Conic sections are curves that are formed by intersecting a plane with a double-napped cone. These curves include ellipses, circles, parabolas, and hyperbolas.
Each type of conic section has unique properties and can be defined by specific equations. In the context of an ellipse, a plane intersects a cone in such a way that results in a closed curve. This shape is oval-like and is characterized by its smooth and symmetrical nature.
The ellipse is considered as a subtype of the general conic sections because it retains many core properties of these geometric figures. It maintains a constant sum of distances from any point on the curve to the two focal points, known as foci.

Ellipses have distinctive features that differentiate them from other conic sections.
Some of the most critical characteristics of an ellipse include:

• Foci: These are two fixed points on the interior of the ellipse. For our case, the foci are defined to be at (1,-6) and (1,-4). The ellipse in question is vertically oriented because the x-coordinates of its foci are identical.
• Center: The midpoint between the foci, which for this problem is (1,-5).
• Semi-major axis (a): This is the longest radius and is determined to be 5 units about the center. It extends vertically due to the orientation of our ellipse.
• Semi-minor axis (b): The shortest radius, calculated as \(\sqrt{24}\) based on the relationship with \(a\) and \(c\). The equation \(a^2 = b^2 + c^2\) is used to find this.

Every ellipse is symmetrical about both axes and is perfectly balanced around its center.

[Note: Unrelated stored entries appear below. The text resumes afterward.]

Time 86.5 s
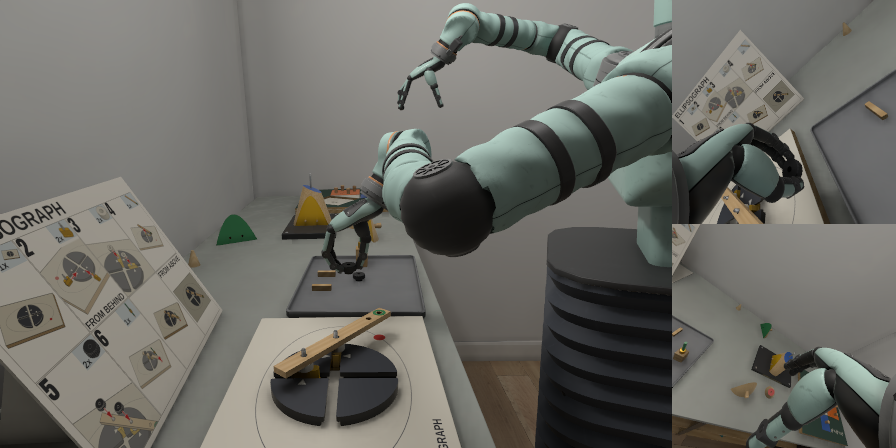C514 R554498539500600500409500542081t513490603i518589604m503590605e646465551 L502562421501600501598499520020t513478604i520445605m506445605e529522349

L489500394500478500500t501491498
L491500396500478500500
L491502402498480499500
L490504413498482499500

The standard form of an ellipse's equation provides a simple format to visualize its features more clearly.
There are two variations of the standard form depending on the orientation of the ellipse:

• Horizontal Major Axis: If the ellipse is oriented horizontally, the equation is \(\frac{(x-h)^2}{a^2} + \frac{(y-k)^2}{b^2} = 1\).
• Vertical Major Axis: For a vertically aligned ellipse, like the one in this problem, the formula changes to \(\frac{(x-h)^2}{b^2} + \frac{(y-k)^2}{a^2} = 1\).

To write the equation in standard form, start with the center (h,k), which is (1,-5) here, and substitute the values for \(a\) and \(b\).
Using our values of \(a = 5\) and \(b = \sqrt{24}\), we can construct the equation: \(\frac{(x-1)^2}{5^2} + \frac{(y+5)^2}{24} = 1\). This visual representation is crucial for understanding and graphing ellipses.